Dyngus

 

„Przyszedłem tu po dyngusie

Leży placek na obrusie

Tata kraje, mama daje

Proszę o malowane jaje”

                        (z przyśpiewek ludowych)

 

Skąd się wzięła tradycja lanego poniedziałku, tego naprawdę nikt nie wie, a domysły badaczy są różne. Jedni uważają że zwyczaj ma początek w Jerozolimie, gdzie schodzili się rozmawiający o zmartwychwstaniu chrześcijanie, a ich wrogowie, by ich rozpędzić, oblewali zgromadzonych wodą. Inni uważają, ze zwyczaj wywodzi się od chrztów w początkach chrześcijaństwa, kiedy to tłumy wchodziły do rzeki by się w niej zanurzyć, albo „ stojących na brzegu tąż wodą obficie skraplali”. Samo oblewanie się wodą ma zapewne początek w obrzędach prasłowiańskich, kiedy wierzono w oczyszczającą moc wody, a gdy Kościółwprowadził święcenie wody, tym samym usankcjonował stary zwyczaj.

 

Dzisiejsza nazwa śmingus – dyngus, to połączenie niegdyś obrządków wielkanocnych. Tak jak w czasie świąt Bożego Narodzenia chodzono po kolędzie, tak w czasie Wiejkiejnocy chodzono po dyngusie, a dyngusowaniu towarzyszyły przyśpiewki. Poranne dyngusowanie kończyło się południowym oblewaniem dziewcząt, „ W poniedziałek po obiedzie chłopaki idą na dyngus, na skąpanie dziewek. Gospodarze dają wówczas tym parobkom Dyng, tj. dwa kawały placka i po kieliszku wódki(...) parobcy śpiewają (...) potem następuje wiersz o Męce Pańskiej i w końcu przymówka o datek...” ( Jan Karłowicz). Dyng – znaczyło wykup, a smingus – uderzenie brzozową lub wierzbowa rózga po nogach i też wiązał się z wykupem i oblewaniem woda. W Warszawie szmingusem nazywano podarunek, jaki składało miasto kantorowi przy kościele św.
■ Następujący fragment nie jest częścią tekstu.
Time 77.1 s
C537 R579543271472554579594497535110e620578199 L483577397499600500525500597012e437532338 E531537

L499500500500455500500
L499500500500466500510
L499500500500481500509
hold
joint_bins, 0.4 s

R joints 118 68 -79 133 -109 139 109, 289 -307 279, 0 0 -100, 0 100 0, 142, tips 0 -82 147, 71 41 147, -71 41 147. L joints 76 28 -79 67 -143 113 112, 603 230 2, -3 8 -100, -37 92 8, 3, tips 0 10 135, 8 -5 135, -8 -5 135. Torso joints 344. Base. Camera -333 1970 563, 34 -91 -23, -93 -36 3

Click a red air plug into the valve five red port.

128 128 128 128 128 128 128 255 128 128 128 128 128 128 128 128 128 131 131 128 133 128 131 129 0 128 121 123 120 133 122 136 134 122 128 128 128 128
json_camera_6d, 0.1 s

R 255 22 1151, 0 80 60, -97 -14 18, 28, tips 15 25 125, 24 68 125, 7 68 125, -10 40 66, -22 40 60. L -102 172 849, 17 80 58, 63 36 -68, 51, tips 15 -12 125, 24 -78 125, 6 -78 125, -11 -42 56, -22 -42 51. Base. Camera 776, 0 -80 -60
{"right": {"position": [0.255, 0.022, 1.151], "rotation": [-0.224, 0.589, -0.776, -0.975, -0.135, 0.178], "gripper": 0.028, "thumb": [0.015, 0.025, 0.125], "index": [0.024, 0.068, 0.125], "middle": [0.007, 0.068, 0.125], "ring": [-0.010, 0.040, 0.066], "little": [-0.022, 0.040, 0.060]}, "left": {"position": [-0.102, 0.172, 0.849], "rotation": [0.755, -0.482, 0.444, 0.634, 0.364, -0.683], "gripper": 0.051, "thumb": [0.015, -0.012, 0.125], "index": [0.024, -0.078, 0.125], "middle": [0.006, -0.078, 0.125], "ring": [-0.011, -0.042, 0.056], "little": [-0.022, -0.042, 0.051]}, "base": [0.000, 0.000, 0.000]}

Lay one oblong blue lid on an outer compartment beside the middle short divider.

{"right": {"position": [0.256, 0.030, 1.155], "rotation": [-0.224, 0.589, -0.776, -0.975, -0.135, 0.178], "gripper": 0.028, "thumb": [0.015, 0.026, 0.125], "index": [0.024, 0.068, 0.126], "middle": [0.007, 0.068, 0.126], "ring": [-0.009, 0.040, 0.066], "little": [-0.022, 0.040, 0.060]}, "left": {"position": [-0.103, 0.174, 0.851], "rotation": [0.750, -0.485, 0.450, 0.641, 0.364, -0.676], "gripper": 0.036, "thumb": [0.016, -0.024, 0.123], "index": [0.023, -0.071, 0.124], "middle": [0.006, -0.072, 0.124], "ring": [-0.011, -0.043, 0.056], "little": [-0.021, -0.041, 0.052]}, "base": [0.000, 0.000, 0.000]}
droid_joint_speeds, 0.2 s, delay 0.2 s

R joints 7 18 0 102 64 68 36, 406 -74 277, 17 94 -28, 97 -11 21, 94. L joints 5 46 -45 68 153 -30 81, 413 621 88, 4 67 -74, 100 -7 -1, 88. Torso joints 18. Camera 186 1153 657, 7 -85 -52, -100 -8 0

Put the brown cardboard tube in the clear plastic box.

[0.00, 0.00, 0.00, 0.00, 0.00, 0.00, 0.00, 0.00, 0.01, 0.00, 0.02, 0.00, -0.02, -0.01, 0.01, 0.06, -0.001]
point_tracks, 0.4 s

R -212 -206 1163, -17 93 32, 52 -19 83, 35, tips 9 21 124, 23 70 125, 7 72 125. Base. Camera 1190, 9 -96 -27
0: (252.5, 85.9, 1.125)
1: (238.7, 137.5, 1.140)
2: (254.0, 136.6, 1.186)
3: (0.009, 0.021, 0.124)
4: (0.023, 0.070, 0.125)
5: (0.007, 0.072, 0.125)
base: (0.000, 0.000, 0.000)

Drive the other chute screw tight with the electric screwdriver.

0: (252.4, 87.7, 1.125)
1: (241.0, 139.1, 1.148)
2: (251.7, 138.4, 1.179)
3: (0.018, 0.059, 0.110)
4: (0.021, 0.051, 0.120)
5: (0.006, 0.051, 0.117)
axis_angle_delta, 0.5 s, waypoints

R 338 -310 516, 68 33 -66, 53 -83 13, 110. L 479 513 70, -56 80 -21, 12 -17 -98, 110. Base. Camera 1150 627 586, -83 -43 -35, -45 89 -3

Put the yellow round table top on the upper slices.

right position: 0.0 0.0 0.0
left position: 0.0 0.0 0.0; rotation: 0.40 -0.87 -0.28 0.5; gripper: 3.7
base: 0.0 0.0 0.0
Jana.W naszych czasach śmingus – dyngus łączy w sobie trzy obrzędy: smaganie rózgą, oblewanie woda i zbieranie podarunków.Zwyczaje, nazwy i obrzędy zróżnicowały się w regionach, miastach, wsiach, a nawet w dzielnicach.

 

Byli przebierańcy, było topienie niedźwiedzia, topienie cygana, oblewanie dziewcząt, wzajemne oblewanie się, chodzenie z kogutkiem, z gaikiem, z traczykiem, z barankiem itp. Wytworzyły się też odrębne zwyczaje dworskie, gdzie chłopi szli do dworu z podarkami ( najczęściej był to drób), pan zaś kazał wytoczyć na podwórze beczkę wódki, a potem „... którzy na nogach trzymać się mogą, wracają do domu, inni leżą na dziedzińcu zamkowym, na drodze...” ( Ł. Gołębiowski). Ci, którzy chodzili np. z kogutkiem i w każdej chacie wypili po kieliszku, też trzeźwi nie byli.

 

Specjalne zwyczaje wykształciły się np., w Krakowie, jak rękawka czy Emaus, gdzie wielki, uroczysty spacer splatał się z procesjami różnych bractw niosących chorągwie i święte obrazy, a procesjom towarzyszyły liczne kąpiele. Rękawka zaś obchodzona była na pamiątkę śmierci Krakusa, którego kopiec usypano z ziemi przynoszonej w rękawach. W ten dzień na grobie założyciela grodu mieszczanie rozdawali jadło, na pamiątkę prasłowiańskiej stypy.

 

Oblewano się wszędzie, wierząc w moc oczyszczającą wody, a gospodarze w poniedziałek wielkanocny o świcie kropili pola woda świeconą i modląc się wbijali w ziemie palmowe krzyżyki, aby zapewnić jej urodzaj i pomyślność. Błogosławili ziemię objeżdżając pola w procesji na koniach, a od ponad 300 lat na Śląsku Opolskim wyrusza kawalkada 100 koni. W Małopolsce pojawiają się dziady śmigusowe itp. Tak wiec poniedziałek wielkanocny nazywany żartobliwie „ dniem św. Lejka” ma w Polsce długie i bogate tradycje.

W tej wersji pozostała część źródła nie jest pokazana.